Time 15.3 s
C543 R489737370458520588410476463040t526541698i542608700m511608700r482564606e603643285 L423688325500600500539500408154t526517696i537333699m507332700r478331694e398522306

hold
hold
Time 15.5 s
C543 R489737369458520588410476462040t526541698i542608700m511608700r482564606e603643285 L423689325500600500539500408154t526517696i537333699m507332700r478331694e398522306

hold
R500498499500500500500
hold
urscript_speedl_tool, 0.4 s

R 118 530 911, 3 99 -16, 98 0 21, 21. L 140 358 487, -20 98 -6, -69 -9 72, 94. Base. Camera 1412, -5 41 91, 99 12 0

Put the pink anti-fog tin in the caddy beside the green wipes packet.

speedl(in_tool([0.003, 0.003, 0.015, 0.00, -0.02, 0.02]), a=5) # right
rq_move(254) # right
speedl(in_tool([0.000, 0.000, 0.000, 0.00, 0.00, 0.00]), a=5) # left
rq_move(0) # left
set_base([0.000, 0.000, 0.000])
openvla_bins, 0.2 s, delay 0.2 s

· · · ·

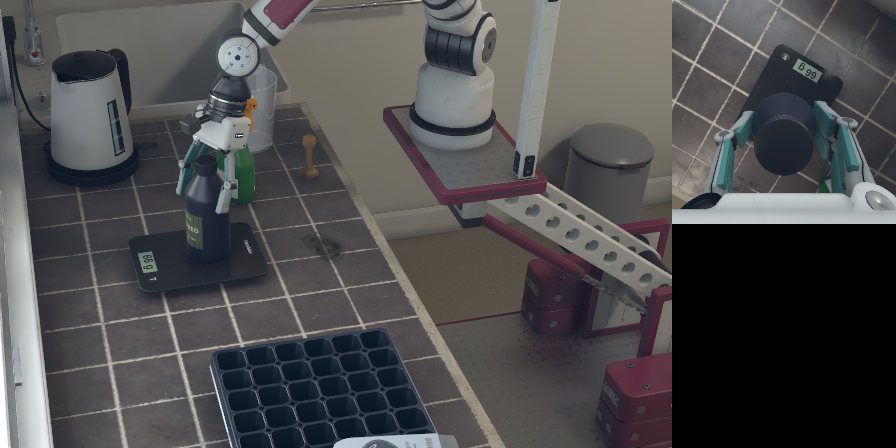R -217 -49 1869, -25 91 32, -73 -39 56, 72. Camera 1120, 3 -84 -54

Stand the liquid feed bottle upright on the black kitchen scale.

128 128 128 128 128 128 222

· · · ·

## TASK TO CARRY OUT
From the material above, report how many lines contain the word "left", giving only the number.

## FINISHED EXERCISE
2